The team exhumed the bodies, removed tissue samples from the lungs and returned to the lab. But they failed to revive the virus.
Forty years later, advances in genetic sequencing presented another opportunity to decode the Spanish flu, and an aging Hulton was back on the trail.
"Dr. Hulton had retired but went back to Alaska on his own dime, and from one corpse got a tissue sample he sent to colleagues doing sequencing,” said Yanow.
"Now scientists didn't need to wake up the virus and have it grow; they just needed to get a bit of its genetic information to run through a sequencer,” said Yanow. “They just needed it to be intact."
By 2005 scientists had sequenced the 1918 influenza, realizing it was an H1N1 strain, an ancestor of the H1N1 flu that emerged globally in 2009. Understanding its genetic code allowed scientists to develop a vaccine for the 2009 strain within four months and to come up with better diagnostics for influenza in general.
But along with these modern scientific advances, the public response in 2009 included “tried and true” measures first devised in 1918, said Yanow, such as limiting public exposure, school closures, and promoting hand washing and hygiene.
Does all of this mean we are ready for the next big pandemic? Not necessarily, said Yanow, as it could stem from a quickly evolving pathogen that evades attempts to create a vaccine, or from an entirely new origin.
Or it may come from a part of the world that is less able to respond to an outbreak according to the protocols of 1918.

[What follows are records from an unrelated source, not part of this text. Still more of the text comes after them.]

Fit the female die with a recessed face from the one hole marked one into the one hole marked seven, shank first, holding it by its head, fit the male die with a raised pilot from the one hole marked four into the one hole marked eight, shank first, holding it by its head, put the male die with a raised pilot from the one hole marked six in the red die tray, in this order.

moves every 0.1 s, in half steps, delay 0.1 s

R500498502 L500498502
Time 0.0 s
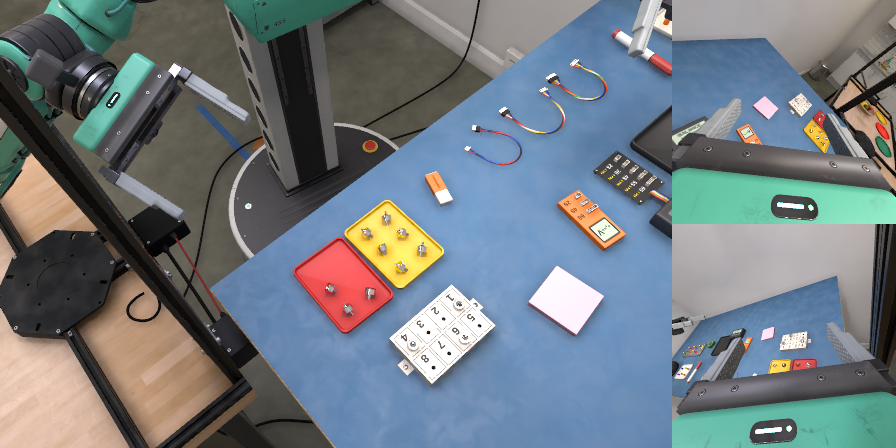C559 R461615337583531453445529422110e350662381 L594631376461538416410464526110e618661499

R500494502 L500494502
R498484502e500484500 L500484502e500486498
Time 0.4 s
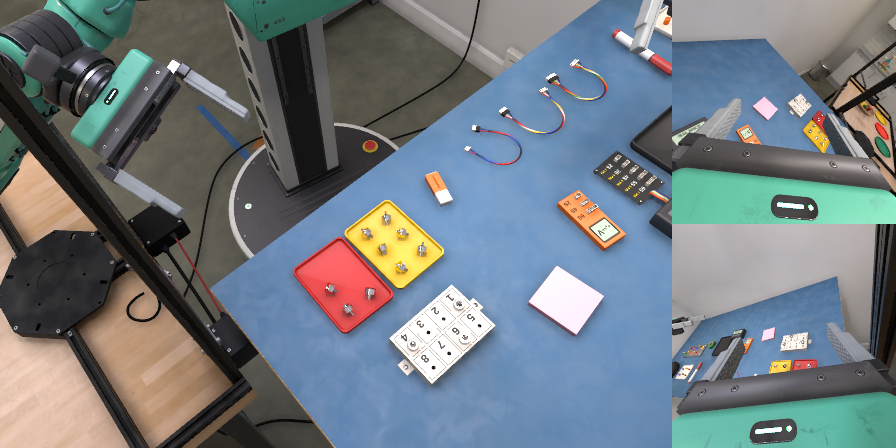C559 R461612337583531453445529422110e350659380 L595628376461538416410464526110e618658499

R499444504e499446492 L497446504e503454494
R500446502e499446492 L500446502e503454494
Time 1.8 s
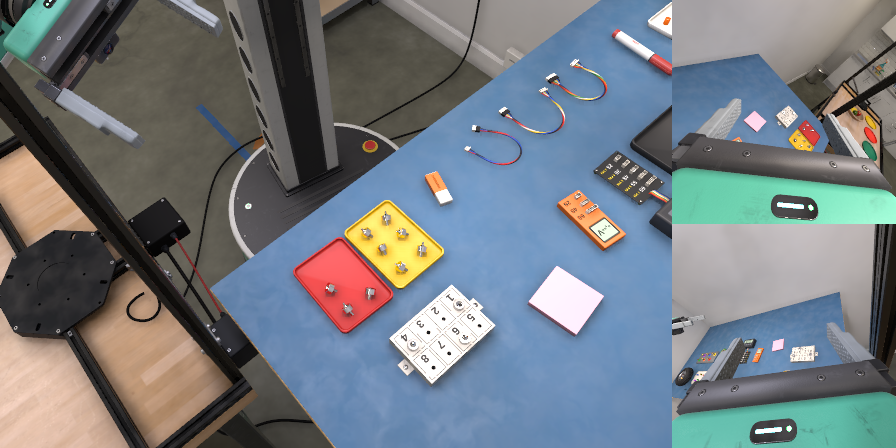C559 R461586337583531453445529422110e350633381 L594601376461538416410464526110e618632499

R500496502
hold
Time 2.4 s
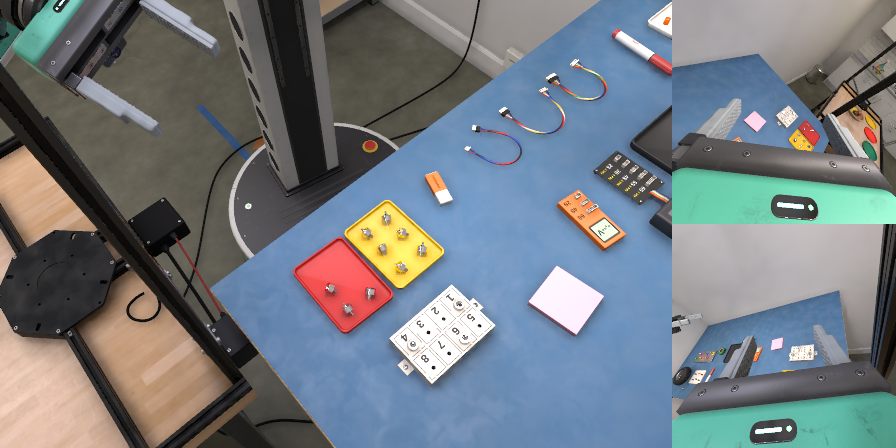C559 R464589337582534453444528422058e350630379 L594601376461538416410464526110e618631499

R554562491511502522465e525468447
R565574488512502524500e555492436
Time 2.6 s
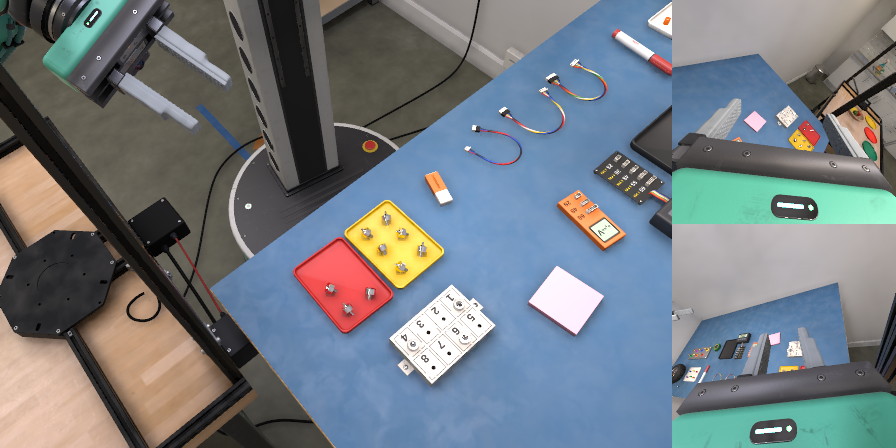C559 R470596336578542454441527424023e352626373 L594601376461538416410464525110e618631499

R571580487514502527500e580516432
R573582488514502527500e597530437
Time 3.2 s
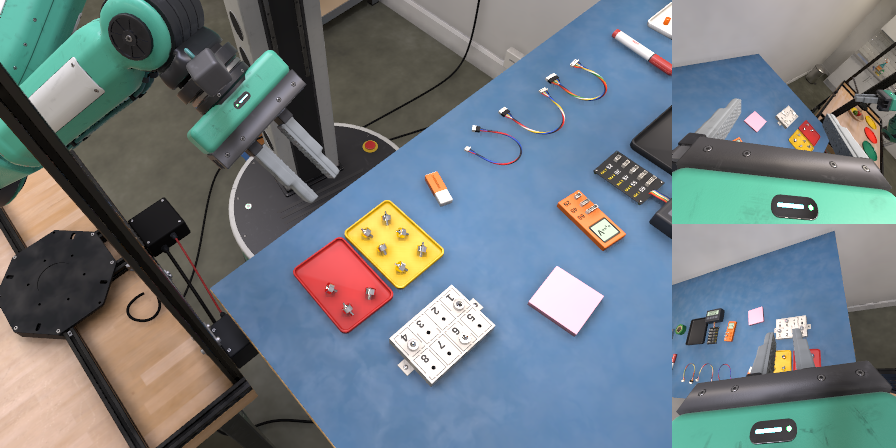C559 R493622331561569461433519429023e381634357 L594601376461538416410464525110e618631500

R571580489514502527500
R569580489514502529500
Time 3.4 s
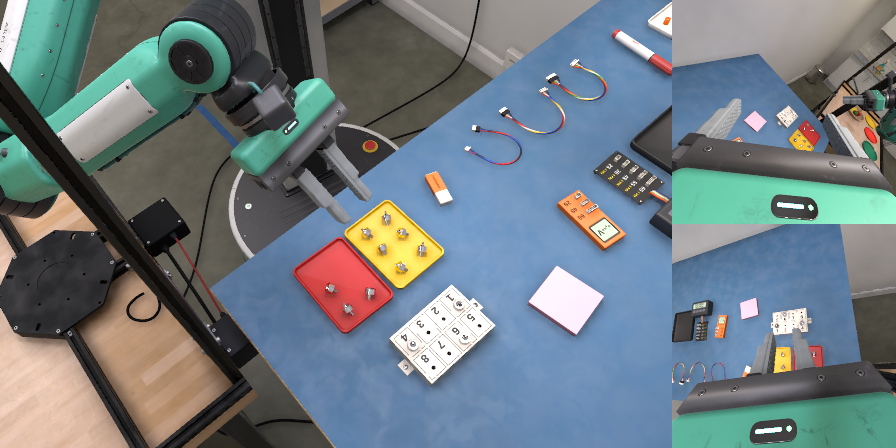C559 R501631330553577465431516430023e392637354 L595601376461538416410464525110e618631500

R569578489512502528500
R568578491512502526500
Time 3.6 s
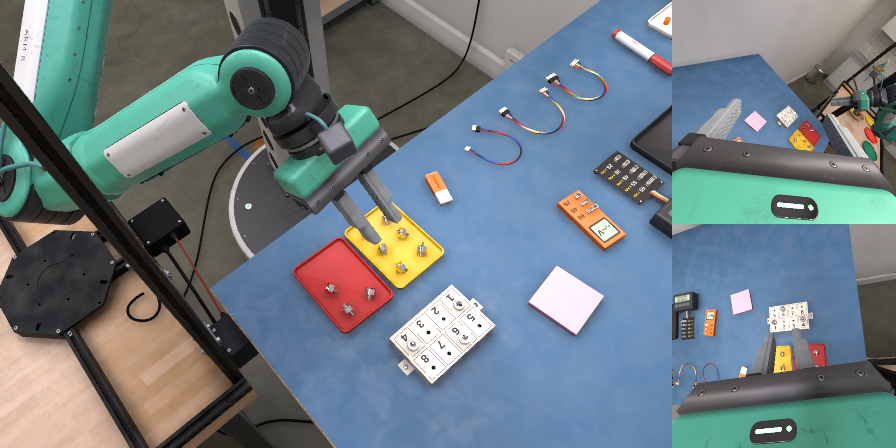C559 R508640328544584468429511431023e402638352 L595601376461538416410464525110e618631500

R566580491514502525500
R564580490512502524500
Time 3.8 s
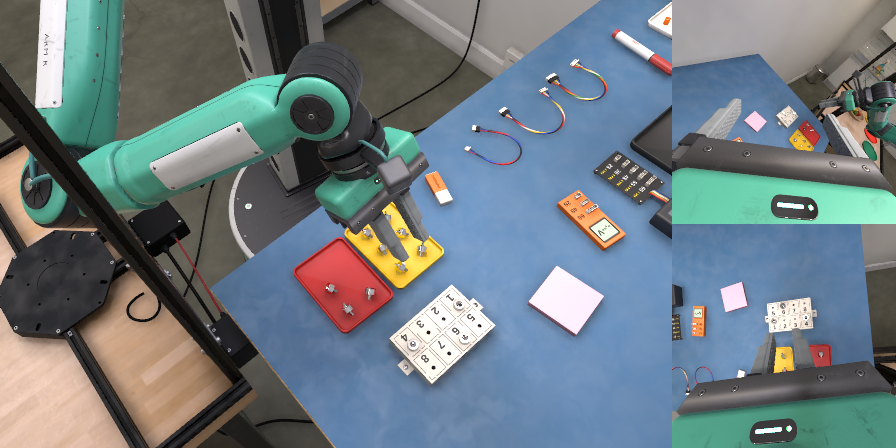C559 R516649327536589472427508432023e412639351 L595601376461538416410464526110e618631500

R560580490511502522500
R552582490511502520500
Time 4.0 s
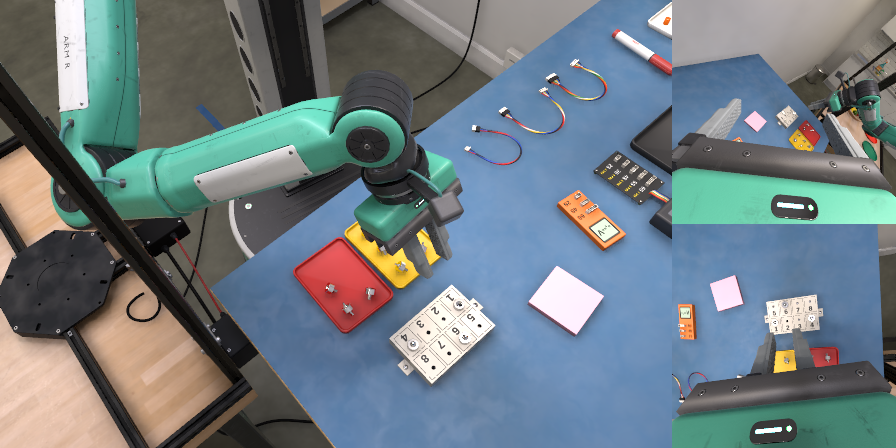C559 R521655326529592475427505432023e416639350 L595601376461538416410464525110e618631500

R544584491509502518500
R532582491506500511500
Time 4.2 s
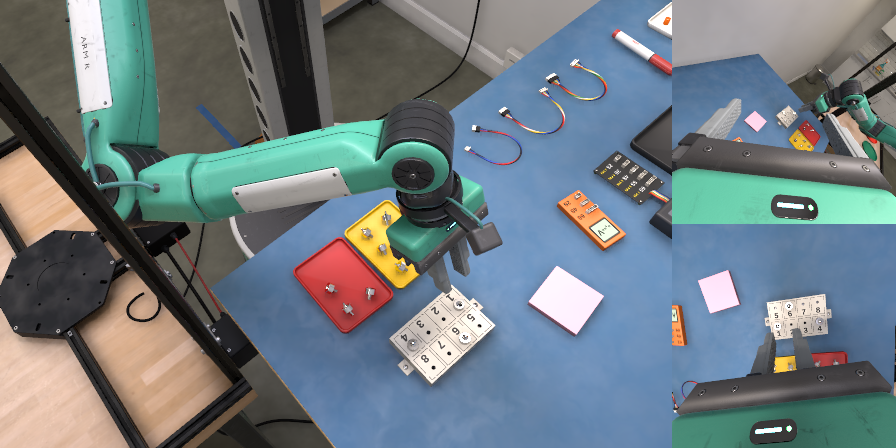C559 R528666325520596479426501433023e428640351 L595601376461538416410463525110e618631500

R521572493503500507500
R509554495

“If we don't understand the diversity in the pathogens, we won't be prepared for something new that comes our way,” said Yanow, arguing that coordinated, well-funded research into pathogens across the globe is necessary to stop a pandemic.
"Often it's in the weaker health systems where a pathogen can gain a foothold, go unnoticed and, with globalization, can spread around the world in a matter of days, possibly with one flight on an airplane," she said.
The next outbreak may also cross over from another species, one in which we haven’t yet encountered a disease connection.
“We can't focus only on what's happening in the human population,” said Yanow. “Our interaction with the world is growing, whether in the food chain or how we interact with the environment, so we need to undertake an approach that considers all three—animal, human and the environment."